The base of volunteers originally began as an organic, autonomous, community initiative in response to the Revolution of Dignity in 2014, involving clashes between protesters and the security forces of the Russian-backed Ukrainian president, Viktor Yanukovych, in Maidan Nezalezhnosti, Kyiv. The subsequent ousting of President Viktor Yanukovych and the Russian annexation of Crimea was paralleled by an online information war with continuous Russian disinformation attacks and propaganda. The volunteers' aim was to counter pro-Kremlin narratives on social media, forums, and online comments sections.
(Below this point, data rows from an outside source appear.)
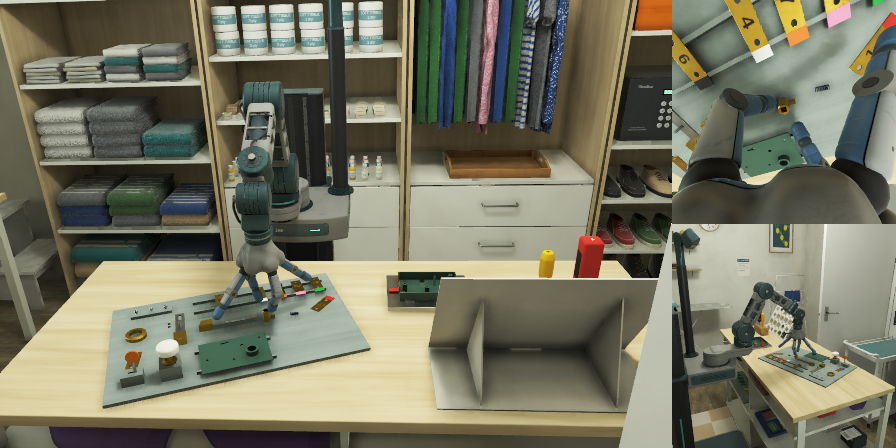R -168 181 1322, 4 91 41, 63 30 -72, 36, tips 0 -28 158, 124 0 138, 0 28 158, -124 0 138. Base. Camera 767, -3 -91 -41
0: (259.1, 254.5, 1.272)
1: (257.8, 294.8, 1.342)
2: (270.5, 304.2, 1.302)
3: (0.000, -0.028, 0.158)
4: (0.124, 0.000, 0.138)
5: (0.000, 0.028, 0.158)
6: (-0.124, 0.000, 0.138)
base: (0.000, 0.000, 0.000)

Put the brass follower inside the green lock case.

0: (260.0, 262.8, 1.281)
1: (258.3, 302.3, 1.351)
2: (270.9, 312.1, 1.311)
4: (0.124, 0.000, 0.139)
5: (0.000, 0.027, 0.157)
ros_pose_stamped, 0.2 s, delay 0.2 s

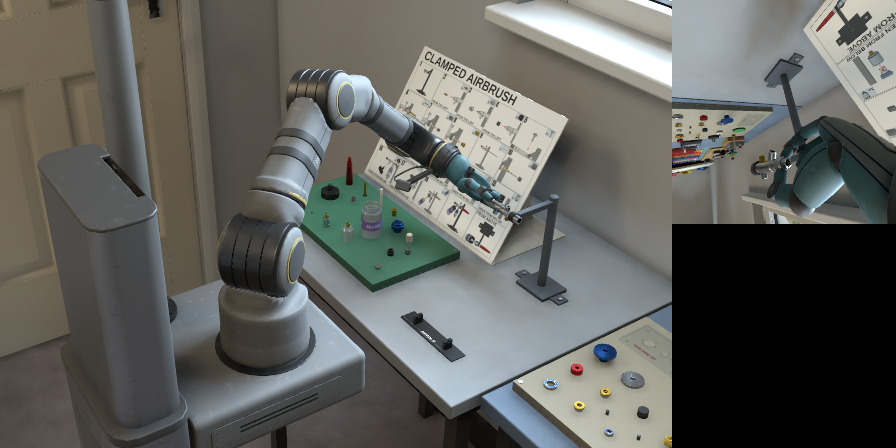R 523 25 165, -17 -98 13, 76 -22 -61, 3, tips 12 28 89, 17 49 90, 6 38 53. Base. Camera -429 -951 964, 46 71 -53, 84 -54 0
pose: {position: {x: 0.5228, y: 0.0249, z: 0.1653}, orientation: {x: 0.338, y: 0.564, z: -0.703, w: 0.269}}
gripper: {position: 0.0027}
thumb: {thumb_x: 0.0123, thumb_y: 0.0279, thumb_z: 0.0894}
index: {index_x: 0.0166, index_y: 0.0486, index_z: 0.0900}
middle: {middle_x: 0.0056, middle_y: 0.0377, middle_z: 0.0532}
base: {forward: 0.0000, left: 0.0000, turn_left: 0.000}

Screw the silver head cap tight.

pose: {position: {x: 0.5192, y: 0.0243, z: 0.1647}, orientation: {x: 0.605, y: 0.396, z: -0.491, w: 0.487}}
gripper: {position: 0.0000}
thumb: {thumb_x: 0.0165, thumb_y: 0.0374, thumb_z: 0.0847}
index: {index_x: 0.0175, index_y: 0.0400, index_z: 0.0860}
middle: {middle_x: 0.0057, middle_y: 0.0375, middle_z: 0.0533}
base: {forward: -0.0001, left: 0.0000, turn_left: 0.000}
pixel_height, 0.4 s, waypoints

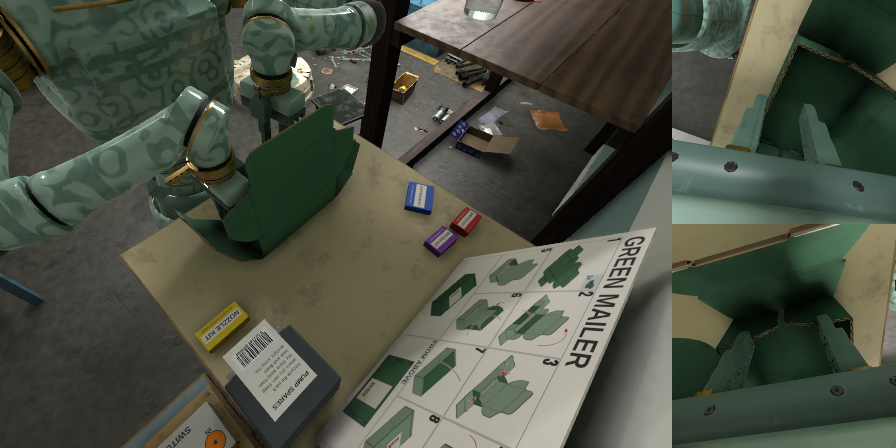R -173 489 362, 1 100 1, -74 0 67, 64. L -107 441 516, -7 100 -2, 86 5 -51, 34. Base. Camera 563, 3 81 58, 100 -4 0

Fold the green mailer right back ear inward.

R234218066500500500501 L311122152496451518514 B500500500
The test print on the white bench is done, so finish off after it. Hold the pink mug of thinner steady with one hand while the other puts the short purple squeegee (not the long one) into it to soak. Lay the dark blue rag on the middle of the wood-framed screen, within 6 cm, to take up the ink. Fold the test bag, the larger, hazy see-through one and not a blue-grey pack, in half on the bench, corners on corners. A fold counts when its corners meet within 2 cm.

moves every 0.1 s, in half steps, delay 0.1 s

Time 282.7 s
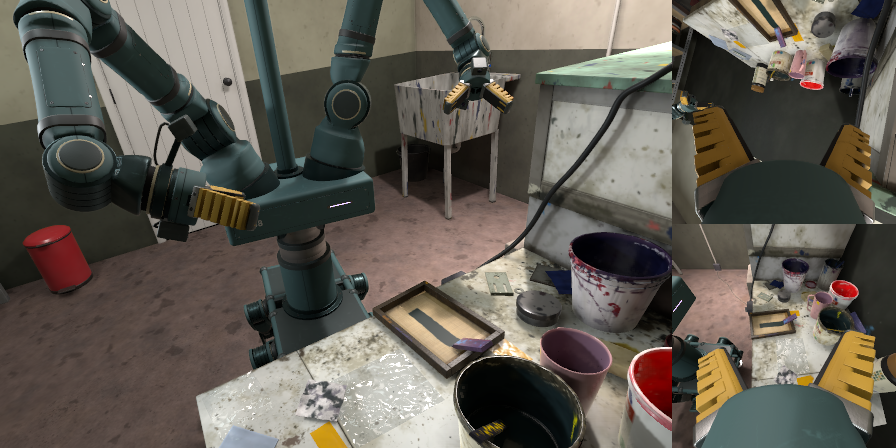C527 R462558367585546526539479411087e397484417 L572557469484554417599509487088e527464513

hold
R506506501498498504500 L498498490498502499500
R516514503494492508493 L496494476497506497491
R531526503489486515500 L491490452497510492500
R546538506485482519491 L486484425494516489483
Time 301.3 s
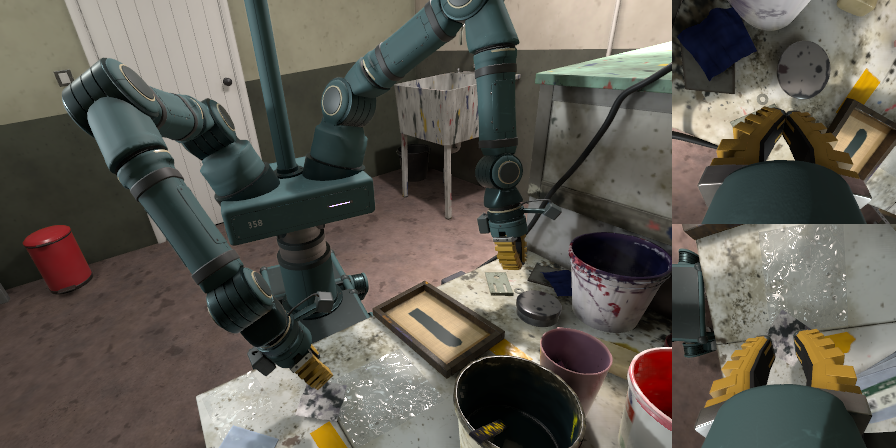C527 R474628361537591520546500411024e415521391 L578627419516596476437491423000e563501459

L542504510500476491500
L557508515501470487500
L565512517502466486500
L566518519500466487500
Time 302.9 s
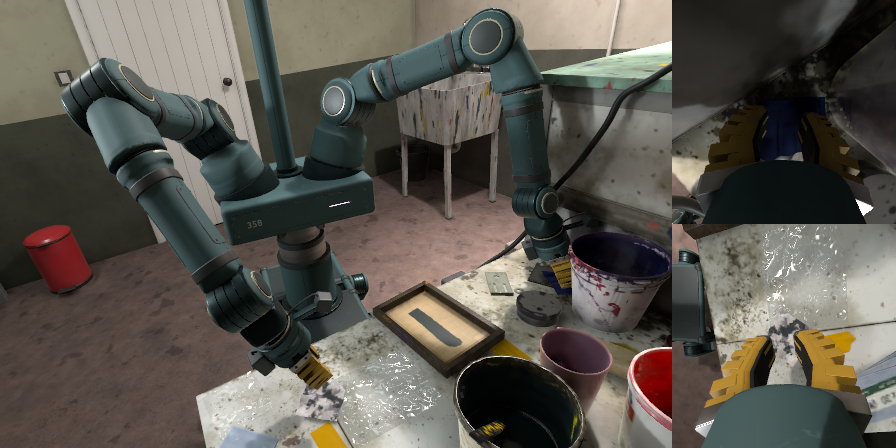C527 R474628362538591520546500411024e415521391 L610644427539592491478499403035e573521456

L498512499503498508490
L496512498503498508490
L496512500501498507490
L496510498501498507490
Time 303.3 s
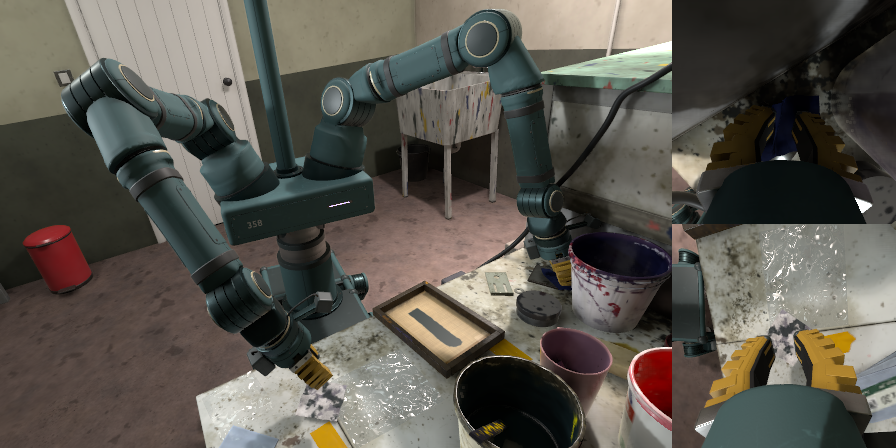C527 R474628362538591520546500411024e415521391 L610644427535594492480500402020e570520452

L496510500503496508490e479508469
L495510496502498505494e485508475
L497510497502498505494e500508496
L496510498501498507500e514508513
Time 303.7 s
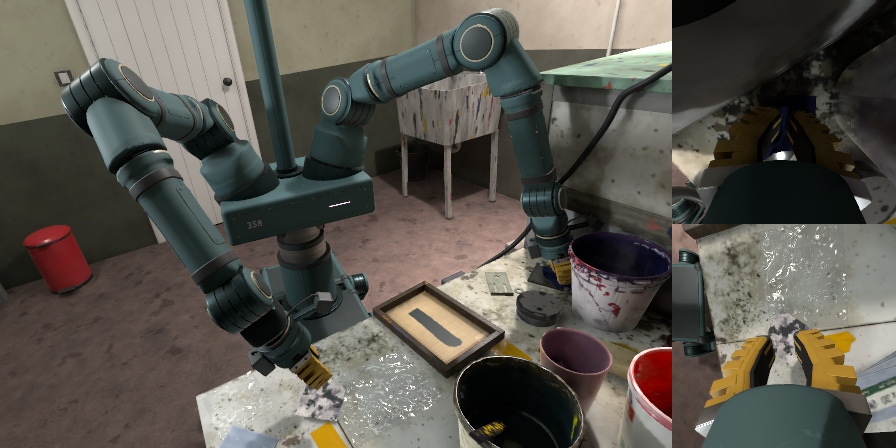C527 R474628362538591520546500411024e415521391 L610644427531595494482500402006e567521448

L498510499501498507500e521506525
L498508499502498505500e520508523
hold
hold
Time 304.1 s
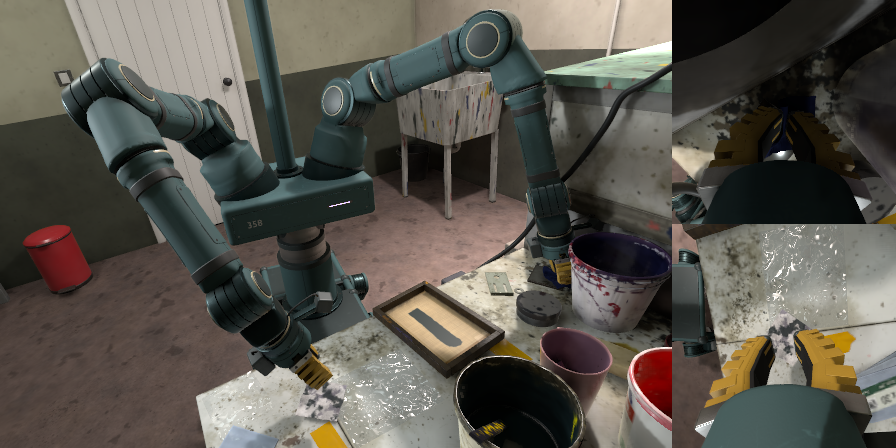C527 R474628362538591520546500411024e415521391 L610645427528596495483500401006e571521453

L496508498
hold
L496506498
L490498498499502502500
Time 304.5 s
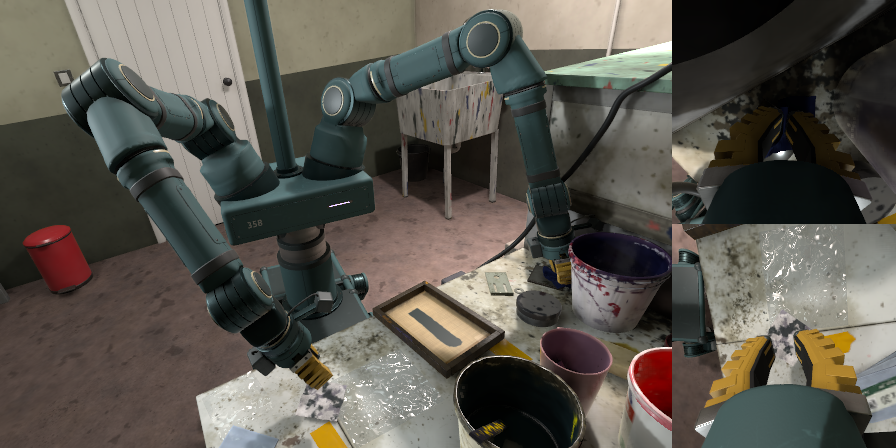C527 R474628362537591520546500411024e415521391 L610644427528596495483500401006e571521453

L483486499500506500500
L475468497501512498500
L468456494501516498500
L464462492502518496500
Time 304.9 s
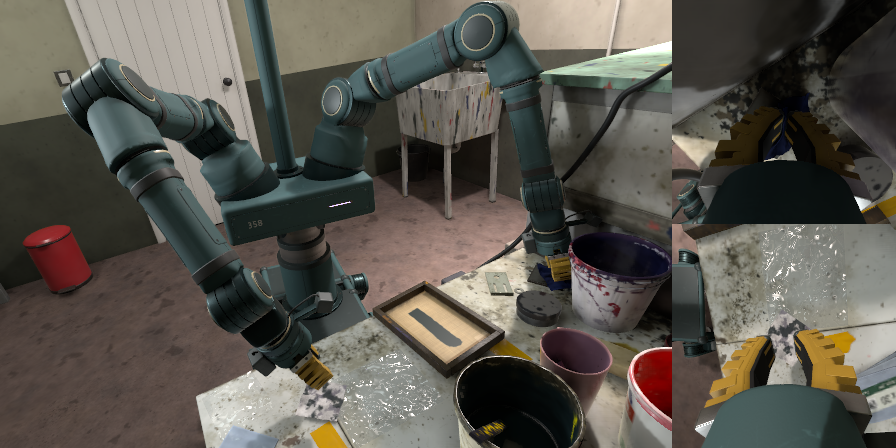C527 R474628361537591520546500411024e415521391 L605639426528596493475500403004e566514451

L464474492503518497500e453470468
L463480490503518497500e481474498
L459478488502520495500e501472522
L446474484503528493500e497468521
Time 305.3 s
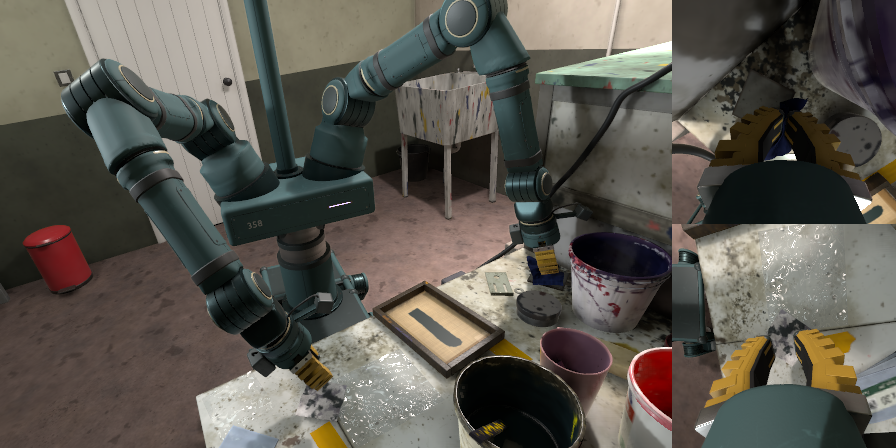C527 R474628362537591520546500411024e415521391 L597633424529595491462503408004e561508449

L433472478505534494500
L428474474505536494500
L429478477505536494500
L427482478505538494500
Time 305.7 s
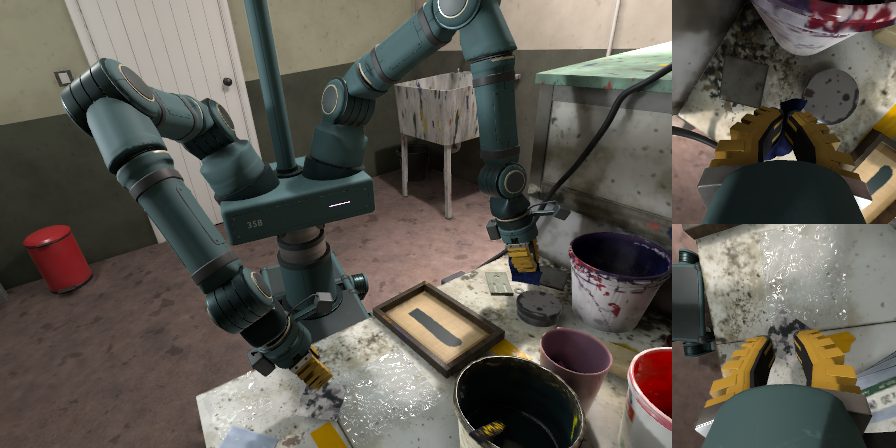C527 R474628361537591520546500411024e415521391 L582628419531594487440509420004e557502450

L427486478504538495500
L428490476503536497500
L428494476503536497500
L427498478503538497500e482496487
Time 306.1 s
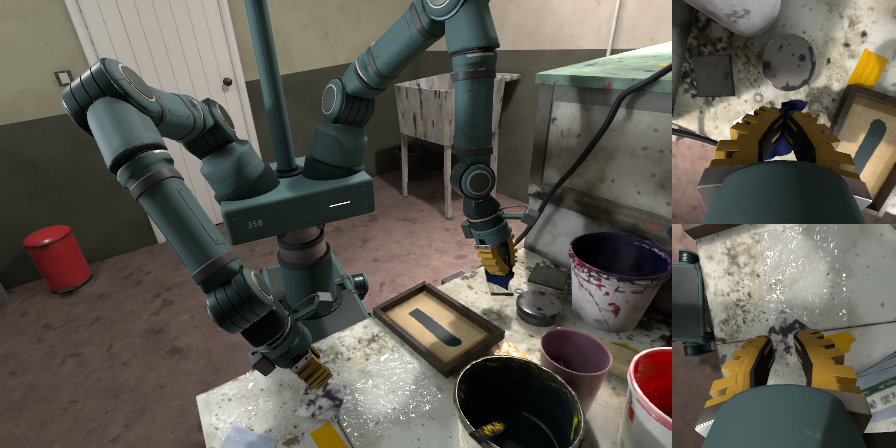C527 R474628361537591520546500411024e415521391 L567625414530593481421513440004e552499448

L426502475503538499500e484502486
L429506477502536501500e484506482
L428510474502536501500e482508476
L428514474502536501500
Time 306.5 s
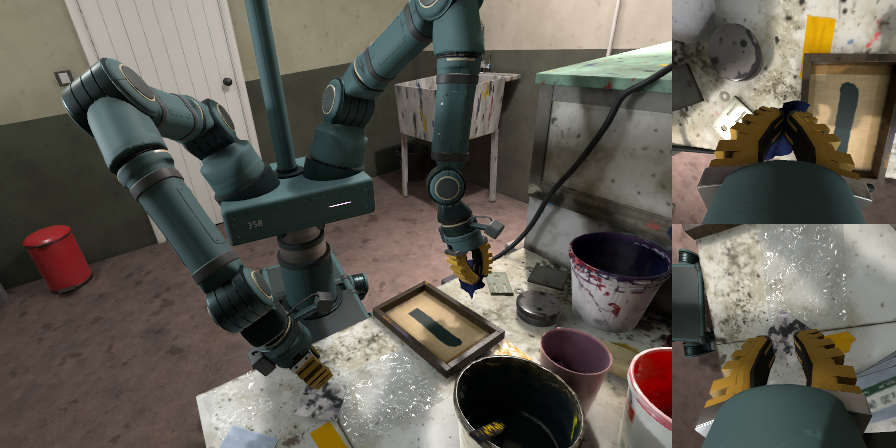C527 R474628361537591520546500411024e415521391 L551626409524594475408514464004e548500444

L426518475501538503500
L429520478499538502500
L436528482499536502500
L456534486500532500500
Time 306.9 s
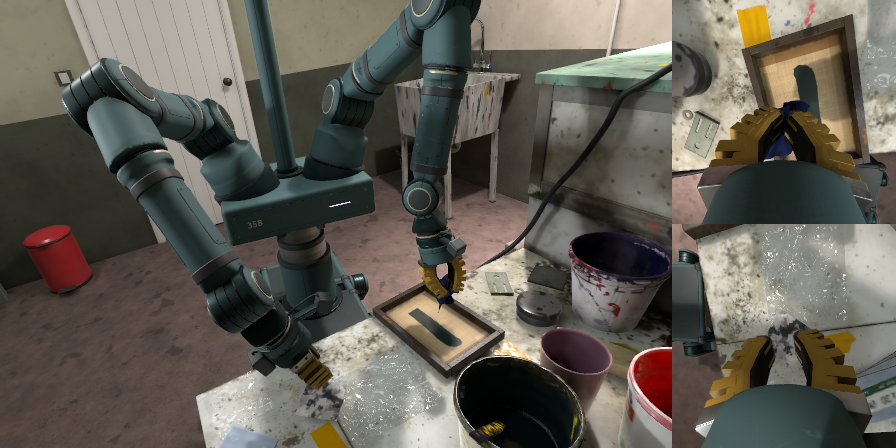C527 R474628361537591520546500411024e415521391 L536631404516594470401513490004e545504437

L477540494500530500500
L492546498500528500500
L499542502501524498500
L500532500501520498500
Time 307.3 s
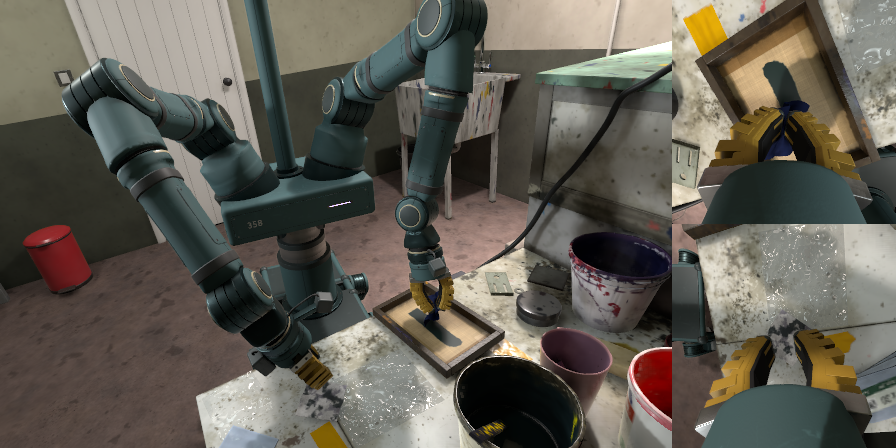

The network now consists of around 5000 volunteers, at least 50 of which collaborate directly with the Debunk.org analysis team. They verify suspicious content, fact-check and debunk false stories and highlight website and online accounts actively propagating disinformation. They also provide manual content analysis to supplement Debunk.org's automated systems. Debunk.org enables the security and integrity of the network by providing a stringent vetting process for new volunteers joining the organisation. Before joining the project all candidates are screened through an interview process, must sign nondisclosure agreements (NDAs) and complete a disinformation analysis training course developed by Debunk.org.